Technical Specifications
Displacement & Dimensions: 5,250 t, 5,800 T FL, 138.1 x 14.6 x 4.7 m
Propulsion: 4 shafts Parsons Compound turbines, 18 Yarrow boilers, 24,000 hp. 25 knots
Armour: CT 100mm, decks 50 mm.
Armament: 8x 6-in/152mm guns, 4x 6-pdr/47mm guns, 2x 21-in/533mm TLTs sub bd.
Crew: 475

Wartime Cruisers

Royal Navy ww2 Chatham class (1913)

HMS Chatham, HMS Dublin, Southampton +HMAS Melbourne, Brisbane, Sydney

These six light protected cruisers were ordered through a split between the Royal Navy and Australian Navy, one to be built in an Australia yard for the first time. Under the 1910–1911 Programme through five British Yards they were completed in 1912-1913, with HMAS Brisbane laid down in 1913, completed in 1916. Amour scheme was improved, with a deep armoured deck over the machinery and magazines, additional vertical belt above high-tensile steel also taking part in the hull structure. The forecastle was extended to add more guns as they were longer than previous cruisers at 458 feet (139.6 m) and larger at 49 feet (14.9 m) for 5,400 long tons (5,500 t) normal, 6,000 long tons (6,100 t) fully loaded. More seaworthy, they were stable gun platforms. Only issue was their traditional Officer’s accommodation aft, far from the bridge, not ideal for quick reaction from the staff.

HMS Southampton, tested a two-shaft layout rather than four-shaft, for 25,000 horsepower and 25.5 knots. Armament was uniform between eight 6-in guns BL Mk XII and received later one 3-inch AA gun in 1915, and tripod mast with director control. After HMS Yarmouth, HMS Dublin, Southampton, as well as HMAS Melbourne and Sydney were given the same type of platforms to operate aircrafts.

Royal Navy ww2 Birmingham class (1914)

HMS Birmingham, Nottingham, Lowestoft

The success of the Chatham class cruisers led the Admiralty to order three more, HMS Birmingham, Nottingham and Lowestoft. They were started in 1912, launched in 1913 and completed in early 1914. They were virtually copies of the first, except that they had an additional 6-in/152 mm cannon forward with an arrangement of two side guns. HMS Lowestoft was equipped with a tripod mast from the beginning, supporting a searchlight platform, a configuration applied during a redesign of HMS Birmingham in 1917. Their platform was enlarged to support a 3-in/76mm AA gun added in 1915.

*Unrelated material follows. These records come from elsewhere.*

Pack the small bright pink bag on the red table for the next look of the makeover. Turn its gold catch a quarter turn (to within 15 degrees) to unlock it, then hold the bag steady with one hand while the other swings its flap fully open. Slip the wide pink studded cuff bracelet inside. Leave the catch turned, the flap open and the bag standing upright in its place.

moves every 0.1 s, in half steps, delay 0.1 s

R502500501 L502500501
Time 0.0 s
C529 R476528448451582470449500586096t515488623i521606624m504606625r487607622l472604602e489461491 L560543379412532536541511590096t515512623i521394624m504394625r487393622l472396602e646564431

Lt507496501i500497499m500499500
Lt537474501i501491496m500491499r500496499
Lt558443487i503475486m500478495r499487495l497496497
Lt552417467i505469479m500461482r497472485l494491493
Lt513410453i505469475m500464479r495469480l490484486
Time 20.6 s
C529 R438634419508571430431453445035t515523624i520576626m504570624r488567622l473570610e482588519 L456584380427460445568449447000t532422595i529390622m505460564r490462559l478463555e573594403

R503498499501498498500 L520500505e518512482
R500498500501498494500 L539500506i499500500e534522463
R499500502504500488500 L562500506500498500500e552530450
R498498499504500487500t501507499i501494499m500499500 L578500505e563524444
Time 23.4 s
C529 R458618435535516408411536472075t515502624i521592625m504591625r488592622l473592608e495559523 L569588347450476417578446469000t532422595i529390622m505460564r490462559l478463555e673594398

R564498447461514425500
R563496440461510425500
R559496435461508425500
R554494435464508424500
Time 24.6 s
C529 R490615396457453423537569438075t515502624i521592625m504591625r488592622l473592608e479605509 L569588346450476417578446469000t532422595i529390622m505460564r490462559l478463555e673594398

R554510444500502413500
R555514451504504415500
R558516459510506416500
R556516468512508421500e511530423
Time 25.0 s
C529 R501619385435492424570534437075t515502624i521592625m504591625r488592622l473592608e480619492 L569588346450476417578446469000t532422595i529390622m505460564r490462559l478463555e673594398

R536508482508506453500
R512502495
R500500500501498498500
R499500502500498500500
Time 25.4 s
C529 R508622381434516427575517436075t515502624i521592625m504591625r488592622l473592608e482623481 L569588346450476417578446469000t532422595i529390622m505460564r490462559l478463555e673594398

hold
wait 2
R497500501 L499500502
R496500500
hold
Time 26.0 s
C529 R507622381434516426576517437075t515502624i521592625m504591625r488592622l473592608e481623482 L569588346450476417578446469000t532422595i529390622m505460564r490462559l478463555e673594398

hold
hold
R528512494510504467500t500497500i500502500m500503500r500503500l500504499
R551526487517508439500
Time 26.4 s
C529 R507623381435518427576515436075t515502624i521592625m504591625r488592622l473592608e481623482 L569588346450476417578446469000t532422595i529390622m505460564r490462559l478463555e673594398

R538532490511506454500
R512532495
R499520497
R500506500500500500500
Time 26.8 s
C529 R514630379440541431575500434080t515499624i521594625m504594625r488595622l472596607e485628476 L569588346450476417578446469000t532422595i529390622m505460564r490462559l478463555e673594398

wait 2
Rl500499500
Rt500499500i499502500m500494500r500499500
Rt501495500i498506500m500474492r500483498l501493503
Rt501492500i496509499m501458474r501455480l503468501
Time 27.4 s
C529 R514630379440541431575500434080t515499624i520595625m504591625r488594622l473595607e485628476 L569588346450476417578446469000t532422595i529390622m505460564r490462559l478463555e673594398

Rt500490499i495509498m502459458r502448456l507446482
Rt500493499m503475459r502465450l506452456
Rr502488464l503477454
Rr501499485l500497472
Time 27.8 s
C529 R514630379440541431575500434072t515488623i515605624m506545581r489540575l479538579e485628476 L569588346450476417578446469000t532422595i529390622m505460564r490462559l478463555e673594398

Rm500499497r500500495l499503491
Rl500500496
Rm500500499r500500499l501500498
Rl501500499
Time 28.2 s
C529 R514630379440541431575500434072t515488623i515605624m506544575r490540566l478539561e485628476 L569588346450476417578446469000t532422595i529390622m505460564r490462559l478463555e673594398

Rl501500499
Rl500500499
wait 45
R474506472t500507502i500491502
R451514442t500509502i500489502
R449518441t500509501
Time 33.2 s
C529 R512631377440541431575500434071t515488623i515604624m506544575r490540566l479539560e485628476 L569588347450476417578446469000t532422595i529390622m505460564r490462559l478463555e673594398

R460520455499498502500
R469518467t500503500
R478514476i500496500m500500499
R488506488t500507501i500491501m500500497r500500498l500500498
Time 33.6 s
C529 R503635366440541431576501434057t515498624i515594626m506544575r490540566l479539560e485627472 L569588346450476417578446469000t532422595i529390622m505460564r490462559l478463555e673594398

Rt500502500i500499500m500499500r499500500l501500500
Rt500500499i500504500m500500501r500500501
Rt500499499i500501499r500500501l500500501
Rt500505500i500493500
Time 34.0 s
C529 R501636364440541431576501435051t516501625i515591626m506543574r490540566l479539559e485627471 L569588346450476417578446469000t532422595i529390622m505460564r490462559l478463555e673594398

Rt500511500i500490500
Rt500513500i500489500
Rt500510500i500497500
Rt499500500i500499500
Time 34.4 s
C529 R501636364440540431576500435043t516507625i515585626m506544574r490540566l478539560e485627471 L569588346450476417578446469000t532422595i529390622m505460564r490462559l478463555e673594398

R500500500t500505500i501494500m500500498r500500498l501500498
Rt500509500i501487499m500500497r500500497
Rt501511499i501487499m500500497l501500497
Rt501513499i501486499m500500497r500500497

These ships were followed by the construction of a fourth one, HMS Adelaide, started at Cockatoo shipyard in Australia for the RAN. The latter, launched in 1918 and completed in 1922, incorporated all the modifications of the former.
HMS Bimingham sank two German cargo ships in 1914, and rammed and sank U15 a few days after the start of hostilities. She took part in the Battle of Dogger Bank and the Battle of Jutland, only slightly damaged there. She was placed in reserve in 1920 then returned to service in distant stations before being retired in 1931.
HMS Lowestoft served in the North Sea, sinking a German cargo in 1914, participating in the Dogger Bank action, then joining the Mediterranean squadron where she remained until 1919. She was based in Africa until 1924, then other distant stations, and sold in 1931.
HMS Nottingham fought at the Dogger bank and Jutland, and was sunk on August 19 1916 by U52, after being hit by three torpedoes, and carrying 38 crewmen.
HMAS Adelaide took part in the Second World War but she will have a dedicated post.

Technical Specifications
Displacement & Dimensions: 5,440t – 6,040t FL; 139.3 x 15.2 x 4.9 m
Propulsion: 4 shafts Parsons turbines, 12 Yarrow boilers, 25,000 hp. 25.5 knots.
Armor: Belt 50, decks 40-15, CT 102 mm.
Armament: 9 x 6-in/152 mm, 4 x 6-pdr/47 mm, 2 x 21-in/533 mm sub.
Crew: 480

HMAS “longdelayed” (Adelaide), completed in 1922 but of a modified 1912 design. Here in 1942.

Royal Navy ww2 Birkenhead class (1914)

The Greek Navy threatened by the Turkish naval expansion after the Balkan war in 1912, placed an order to the Coventry Syndicate (Cammell Laird, Fairfields, John Brown plus the Coventry Ordnance Works) for two light cruisers and four destroyers. The light cruisers were built at Cammell Laird, as Antinavarchos Kountouriotis and Lambros Katsonis, same design as before, with Coventry Ordnance of ten QF 5.5 in/50 (140 mm) Mark I guns. They were seized while in construction in 1915 the British Admiralty, and became the Birkenhead class. They received 5.5 in guns and Vickers 3-pdr guns and proposed to the Greeks, postwar but declined, then sold for BU in 1921.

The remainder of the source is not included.